In view of the problems described above, preferred embodiments of the present invention provide a watercraft that accurately determines whether to execute a maximum speed limiting control.
A watercraft according to a preferred embodiment of the present invention includes a hull body, a propulsion device, an engine, an engine rotational speed sensor, a determining section, a filter processing section, and a control section. The propulsion device propels the hull body. The engine drives the propulsion device. The engine rotational speed sensor detects a rotational speed of the engine. The determining section determines if a prescribed execution condition indicating that the hull body is moving is satisfied. The filter processing section applies a filter treatment to the engine rotational speed detected by the engine rotational speed sensor to acquire a filtered engine rotational speed. The control section executes a maximum speed limiting control that limits a maximum speed of the watercraft when the prescribed execution condition is satisfied and the filtered engine rotational speed is larger than a prescribed rotational speed threshold value.
With the watercraft according to a preferred embodiment of the present invention, the control section executes the maximum speed limiting control when both the prescribed execution condition and the condition that the filtered engine rotational speed is larger than a prescribed rotational speed threshold value are satisfied. Consequently, it is possible to avoid a situation in which the maximum speed limiting control is executed while the engine rotational speed is large but the watercraft is not cruising on water. As a result, the determination of whether to execute the maximum speed limiting control can be accomplished more accurately.

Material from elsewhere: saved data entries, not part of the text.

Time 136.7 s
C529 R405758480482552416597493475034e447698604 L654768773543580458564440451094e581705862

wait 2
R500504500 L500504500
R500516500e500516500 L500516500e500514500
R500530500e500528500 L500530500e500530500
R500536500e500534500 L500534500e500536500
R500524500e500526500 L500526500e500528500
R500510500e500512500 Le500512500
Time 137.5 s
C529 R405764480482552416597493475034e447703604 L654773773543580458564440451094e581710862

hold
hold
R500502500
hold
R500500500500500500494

The reason that the engine rotational speed detected by the engine rotational speed sensor is not used as is and, instead, a filtered engine rotational speed is preferably used will now be explained. A change in the engine rotational speed does not necessarily correspond to an immediate change in watercraft speed. For example, if the watercraft starts rapidly into motion from a state in which the speed is 0, then the engine rotational speed will increase immediately but the watercraft speed will increase gradually and later than the engine rotational speed. Thus, if the engine rotational speed detected by the engine rotational speed sensor were used as is for the determination, then the maximum speed limiting control would be executed even though the watercraft speed has not increased sufficiently and the acceleration of the watercraft would be slow when rapidly starting the watercraft into motion. Therefore, by using a filtered engine rotational speed instead of using the detected engine rotational speed as is, the determination of whether to execute the maximum speed limiting control can be accomplished accurately.
The above and other elements, features, steps, characteristics and advantages of the present invention will become more apparent from the following detailed description of the preferred embodiments with reference to the attached drawings.

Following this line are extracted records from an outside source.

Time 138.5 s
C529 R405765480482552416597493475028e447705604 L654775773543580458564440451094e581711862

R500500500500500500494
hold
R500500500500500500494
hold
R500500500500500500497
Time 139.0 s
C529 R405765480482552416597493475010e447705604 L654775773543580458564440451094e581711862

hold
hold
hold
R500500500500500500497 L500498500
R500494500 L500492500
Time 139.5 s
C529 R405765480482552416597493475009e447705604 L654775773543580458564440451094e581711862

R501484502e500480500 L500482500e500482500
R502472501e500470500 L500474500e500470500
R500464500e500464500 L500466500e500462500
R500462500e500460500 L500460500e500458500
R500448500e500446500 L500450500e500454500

A watercraft according to preferred embodiments of the present invention will now be explained with reference to the drawings.

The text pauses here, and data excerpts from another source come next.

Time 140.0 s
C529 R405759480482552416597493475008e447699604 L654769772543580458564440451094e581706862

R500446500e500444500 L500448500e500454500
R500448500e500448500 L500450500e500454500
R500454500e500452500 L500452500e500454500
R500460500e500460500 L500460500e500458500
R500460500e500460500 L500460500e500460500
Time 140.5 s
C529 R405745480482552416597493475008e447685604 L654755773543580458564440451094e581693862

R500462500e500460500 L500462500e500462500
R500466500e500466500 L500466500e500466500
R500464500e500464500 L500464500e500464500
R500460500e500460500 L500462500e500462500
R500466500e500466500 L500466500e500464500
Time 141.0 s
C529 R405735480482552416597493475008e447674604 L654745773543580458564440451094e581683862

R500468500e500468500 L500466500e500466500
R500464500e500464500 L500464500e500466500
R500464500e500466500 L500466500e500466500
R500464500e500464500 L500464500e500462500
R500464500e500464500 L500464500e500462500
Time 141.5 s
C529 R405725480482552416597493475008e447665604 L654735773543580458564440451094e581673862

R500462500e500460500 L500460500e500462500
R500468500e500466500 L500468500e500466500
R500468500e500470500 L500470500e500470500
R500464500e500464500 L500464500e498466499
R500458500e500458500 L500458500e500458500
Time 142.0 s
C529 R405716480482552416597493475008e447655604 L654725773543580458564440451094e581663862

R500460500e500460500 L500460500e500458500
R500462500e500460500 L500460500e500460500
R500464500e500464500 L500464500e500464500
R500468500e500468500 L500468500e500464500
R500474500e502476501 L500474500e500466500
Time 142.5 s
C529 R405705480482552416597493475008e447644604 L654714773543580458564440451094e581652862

The engine 3 is preferably, for example, an inline, four-cylinder, four-stroke engine. The engine 3 includes a crankshaft 31. The crankshaft 31 is arranged to extend in a longitudinal direction of the watercraft 100. As shown in
The propulsion device 5 propels the hull body 2. The propulsion device 5 is preferably a so-called water jet propulsion device, for example. The jet propulsion device 5 is driven by the engine 3 and serves to draw in water from around the hull body 2 and shoot the water out. As shown in
The impeller 51 is attached to a rearward portion of the impeller shaft 50. The impeller 51 is arranged inside the impeller housing 52. The impeller 51 rotates together with the impeller shaft 50 and draws in water from the water suction section 2e. The impeller 51 shoots the drawn water rearward from the nozzle 53. The deflector 54 is arranged rearward of the nozzle housing 53. The deflector 54 is arranged divert water ejected from the nozzle 53 such that the movement direction of the ejected water is changed in a leftward or a rightward direction. The reverse bucket 55 is arranged rearward of the deflector 54. The reverse bucket 55 is arranged to change the movement direction of water ejected from the nozzle 53 and diverted by the deflector 54 to a frontward direction.
As shown in
As shown in
The watercraft 100 includes a watercraft speed sensor 45 and an engine rotational speed sensor 46, as shown in
The ECU 10 is programmed to execute a maximum speed limiting control to limit a maximum speed of the watercraft 100. The maximum speed limiting control will now be explained. As shown in
In step S1, the engine rotational speed sensor 46 detects the engine rotational speed. In step S2, the filter processing section 11 acquires the engine rotational speed. The filter processing section 11 is programmed to apply filter processing to the engine rotational speed detected by the engine rotational speed sensor 46 to acquire a filtered engine rotational speed (Nfe). The filter processing converts the engine rotational speed detected by the engine rotational speed sensor 46 to a value having a smaller deviation with respect to the watercraft speed. For example, the filter processing is preferably a moving average filter. A moving average filter is a publically known technology, e.g., the technology disclosed in Japanese Laid-open Patent Application Publication No. 2004-100689, herein incorporated in its entirety by reference.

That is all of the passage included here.